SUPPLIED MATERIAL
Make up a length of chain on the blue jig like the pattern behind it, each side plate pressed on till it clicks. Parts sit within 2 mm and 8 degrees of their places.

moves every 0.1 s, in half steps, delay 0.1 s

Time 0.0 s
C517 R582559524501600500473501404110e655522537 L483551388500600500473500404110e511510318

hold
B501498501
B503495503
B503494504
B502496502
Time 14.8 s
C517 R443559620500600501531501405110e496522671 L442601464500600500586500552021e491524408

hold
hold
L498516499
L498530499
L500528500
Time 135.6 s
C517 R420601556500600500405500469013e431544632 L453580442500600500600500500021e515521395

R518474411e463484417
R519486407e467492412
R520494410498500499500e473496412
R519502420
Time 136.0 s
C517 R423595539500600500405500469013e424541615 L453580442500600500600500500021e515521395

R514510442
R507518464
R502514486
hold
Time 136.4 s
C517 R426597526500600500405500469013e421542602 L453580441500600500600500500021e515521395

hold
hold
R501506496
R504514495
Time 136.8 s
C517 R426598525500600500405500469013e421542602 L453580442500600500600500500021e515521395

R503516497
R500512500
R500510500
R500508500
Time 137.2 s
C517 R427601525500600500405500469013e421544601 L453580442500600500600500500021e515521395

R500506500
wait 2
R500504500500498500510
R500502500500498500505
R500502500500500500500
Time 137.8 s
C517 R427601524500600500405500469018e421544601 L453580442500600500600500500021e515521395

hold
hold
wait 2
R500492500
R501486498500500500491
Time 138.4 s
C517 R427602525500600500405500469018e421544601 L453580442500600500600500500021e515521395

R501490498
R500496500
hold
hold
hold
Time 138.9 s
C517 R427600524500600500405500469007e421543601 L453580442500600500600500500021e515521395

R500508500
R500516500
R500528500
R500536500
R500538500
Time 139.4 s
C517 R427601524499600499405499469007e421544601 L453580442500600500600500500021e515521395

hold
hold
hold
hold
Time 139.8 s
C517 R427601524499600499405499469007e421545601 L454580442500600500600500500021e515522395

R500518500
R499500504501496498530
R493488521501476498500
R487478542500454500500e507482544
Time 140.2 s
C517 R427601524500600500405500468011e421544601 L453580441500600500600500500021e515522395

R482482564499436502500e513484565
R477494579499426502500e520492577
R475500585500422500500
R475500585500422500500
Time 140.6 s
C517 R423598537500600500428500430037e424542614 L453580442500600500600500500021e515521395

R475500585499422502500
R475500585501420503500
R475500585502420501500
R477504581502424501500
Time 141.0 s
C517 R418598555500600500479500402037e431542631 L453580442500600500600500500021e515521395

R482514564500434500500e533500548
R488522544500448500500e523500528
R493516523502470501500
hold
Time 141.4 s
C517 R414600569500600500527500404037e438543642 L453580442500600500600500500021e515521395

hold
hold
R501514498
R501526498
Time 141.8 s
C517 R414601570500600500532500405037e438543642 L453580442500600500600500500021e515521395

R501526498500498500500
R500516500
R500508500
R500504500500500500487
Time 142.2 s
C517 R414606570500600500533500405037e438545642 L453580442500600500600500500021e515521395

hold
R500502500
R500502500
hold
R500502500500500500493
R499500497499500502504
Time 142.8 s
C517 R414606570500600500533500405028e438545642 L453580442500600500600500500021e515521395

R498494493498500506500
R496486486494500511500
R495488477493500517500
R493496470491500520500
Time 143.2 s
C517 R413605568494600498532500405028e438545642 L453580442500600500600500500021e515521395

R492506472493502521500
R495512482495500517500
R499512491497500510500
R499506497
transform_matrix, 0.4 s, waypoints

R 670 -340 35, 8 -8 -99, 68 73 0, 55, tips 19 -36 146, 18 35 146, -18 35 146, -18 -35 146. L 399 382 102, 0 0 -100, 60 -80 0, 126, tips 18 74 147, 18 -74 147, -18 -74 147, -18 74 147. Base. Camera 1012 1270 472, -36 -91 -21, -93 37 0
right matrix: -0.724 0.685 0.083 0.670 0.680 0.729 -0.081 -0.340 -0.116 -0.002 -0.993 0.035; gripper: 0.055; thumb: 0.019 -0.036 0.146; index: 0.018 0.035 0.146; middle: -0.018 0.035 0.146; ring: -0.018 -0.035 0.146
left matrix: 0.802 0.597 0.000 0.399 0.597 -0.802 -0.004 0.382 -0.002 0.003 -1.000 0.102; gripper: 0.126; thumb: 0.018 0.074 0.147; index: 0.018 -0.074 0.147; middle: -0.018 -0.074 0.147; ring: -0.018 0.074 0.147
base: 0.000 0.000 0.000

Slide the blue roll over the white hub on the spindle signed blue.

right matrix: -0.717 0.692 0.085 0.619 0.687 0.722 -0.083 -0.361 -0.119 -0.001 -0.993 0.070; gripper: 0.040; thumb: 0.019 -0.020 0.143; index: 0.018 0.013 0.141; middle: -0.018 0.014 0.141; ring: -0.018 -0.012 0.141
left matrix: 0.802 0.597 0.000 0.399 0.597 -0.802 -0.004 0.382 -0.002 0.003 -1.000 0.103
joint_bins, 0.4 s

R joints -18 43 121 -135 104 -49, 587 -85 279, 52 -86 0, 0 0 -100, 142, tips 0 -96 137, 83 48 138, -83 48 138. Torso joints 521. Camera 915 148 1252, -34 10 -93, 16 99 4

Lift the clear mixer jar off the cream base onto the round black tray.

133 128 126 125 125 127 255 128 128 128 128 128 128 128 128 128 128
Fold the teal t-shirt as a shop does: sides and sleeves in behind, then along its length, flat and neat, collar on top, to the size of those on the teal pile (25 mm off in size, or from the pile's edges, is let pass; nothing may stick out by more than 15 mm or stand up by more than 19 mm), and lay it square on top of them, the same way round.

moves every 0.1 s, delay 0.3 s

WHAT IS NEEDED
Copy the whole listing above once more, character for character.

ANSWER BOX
Make up a length of chain on the blue jig like the pattern behind it, each side plate pressed on till it clicks. Parts sit within 2 mm and 8 degrees of their places.

moves every 0.1 s, in half steps, delay 0.1 s

Time 0.0 s
C517 R582559524501600500473501404110e655522537 L483551388500600500473500404110e511510318

hold
B501498501
B503495503
B503494504
B502496502
Time 14.8 s
C517 R443559620500600501531501405110e496522671 L442601464500600500586500552021e491524408

hold
hold
L498516499
L498530499
L500528500
Time 135.6 s
C517 R420601556500600500405500469013e431544632 L453580442500600500600500500021e515521395

R518474411e463484417
R519486407e467492412
R520494410498500499500e473496412
R519502420
Time 136.0 s
C517 R423595539500600500405500469013e424541615 L453580442500600500600500500021e515521395

R514510442
R507518464
R502514486
hold
Time 136.4 s
C517 R426597526500600500405500469013e421542602 L453580441500600500600500500021e515521395

hold
hold
R501506496
R504514495
Time 136.8 s
C517 R426598525500600500405500469013e421542602 L453580442500600500600500500021e515521395

R503516497
R500512500
R500510500
R500508500
Time 137.2 s
C517 R427601525500600500405500469013e421544601 L453580442500600500600500500021e515521395

R500506500
wait 2
R500504500500498500510
R500502500500498500505
R500502500500500500500
Time 137.8 s
C517 R427601524500600500405500469018e421544601 L453580442500600500600500500021e515521395

hold
hold
wait 2
R500492500
R501486498500500500491
Time 138.4 s
C517 R427602525500600500405500469018e421544601 L453580442500600500600500500021e515521395

R501490498
R500496500
hold
hold
hold
Time 138.9 s
C517 R427600524500600500405500469007e421543601 L453580442500600500600500500021e515521395

R500508500
R500516500
R500528500
R500536500
R500538500
Time 139.4 s
C517 R427601524499600499405499469007e421544601 L453580442500600500600500500021e515521395

hold
hold
hold
hold
Time 139.8 s
C517 R427601524499600499405499469007e421545601 L454580442500600500600500500021e515522395

R500518500
R499500504501496498530
R493488521501476498500
R487478542500454500500e507482544
Time 140.2 s
C517 R427601524500600500405500468011e421544601 L453580441500600500600500500021e515522395

R482482564499436502500e513484565
R477494579499426502500e520492577
R475500585500422500500
R475500585500422500500
Time 140.6 s
C517 R423598537500600500428500430037e424542614 L453580442500600500600500500021e515521395

R475500585499422502500
R475500585501420503500
R475500585502420501500
R477504581502424501500
Time 141.0 s
C517 R418598555500600500479500402037e431542631 L453580442500600500600500500021e515521395

R482514564500434500500e533500548
R488522544500448500500e523500528
R493516523502470501500
hold
Time 141.4 s
C517 R414600569500600500527500404037e438543642 L453580442500600500600500500021e515521395

hold
hold
R501514498
R501526498
Time 141.8 s
C517 R414601570500600500532500405037e438543642 L453580442500600500600500500021e515521395

R501526498500498500500
R500516500
R500508500
R500504500500500500487
Time 142.2 s
C517 R414606570500600500533500405037e438545642 L453580442500600500600500500021e515521395

hold
R500502500
R500502500
hold
R500502500500500500493
R499500497499500502504
Time 142.8 s
C517 R414606570500600500533500405028e438545642 L453580442500600500600500500021e515521395

R498494493498500506500
R496486486494500511500
R495488477493500517500
R493496470491500520500
Time 143.2 s
C517 R413605568494600498532500405028e438545642 L453580442500600500600500500021e515521395

R492506472493502521500
R495512482495500517500
R499512491497500510500
R499506497
transform_matrix, 0.4 s, waypoints

R 670 -340 35, 8 -8 -99, 68 73 0, 55, tips 19 -36 146, 18 35 146, -18 35 146, -18 -35 146. L 399 382 102, 0 0 -100, 60 -80 0, 126, tips 18 74 147, 18 -74 147, -18 -74 147, -18 74 147. Base. Camera 1012 1270 472, -36 -91 -21, -93 37 0
right matrix: -0.724 0.685 0.083 0.670 0.680 0.729 -0.081 -0.340 -0.116 -0.002 -0.993 0.035; gripper: 0.055; thumb: 0.019 -0.036 0.146; index: 0.018 0.035 0.146; middle: -0.018 0.035 0.146; ring: -0.018 -0.035 0.146
left matrix: 0.802 0.597 0.000 0.399 0.597 -0.802 -0.004 0.382 -0.002 0.003 -1.000 0.102; gripper: 0.126; thumb: 0.018 0.074 0.147; index: 0.018 -0.074 0.147; middle: -0.018 -0.074 0.147; ring: -0.018 0.074 0.147
base: 0.000 0.000 0.000

Slide the blue roll over the white hub on the spindle signed blue.

right matrix: -0.717 0.692 0.085 0.619 0.687 0.722 -0.083 -0.361 -0.119 -0.001 -0.993 0.070; gripper: 0.040; thumb: 0.019 -0.020 0.143; index: 0.018 0.013 0.141; middle: -0.018 0.014 0.141; ring: -0.018 -0.012 0.141
left matrix: 0.802 0.597 0.000 0.399 0.597 -0.802 -0.004 0.382 -0.002 0.003 -1.000 0.103
joint_bins, 0.4 s

R joints -18 43 121 -135 104 -49, 587 -85 279, 52 -86 0, 0 0 -100, 142, tips 0 -96 137, 83 48 138, -83 48 138. Torso joints 521. Camera 915 148 1252, -34 10 -93, 16 99 4

Lift the clear mixer jar off the cream base onto the round black tray.

133 128 126 125 125 127 255 128 128 128 128 128 128 128 128 128 128
Fold the teal t-shirt as a shop does: sides and sleeves in behind, then along its length, flat and neat, collar on top, to the size of those on the teal pile (25 mm off in size, or from the pile's edges, is let pass; nothing may stick out by more than 15 mm or stand up by more than 19 mm), and lay it square on top of them, the same way round.

moves every 0.1 s, delay 0.3 s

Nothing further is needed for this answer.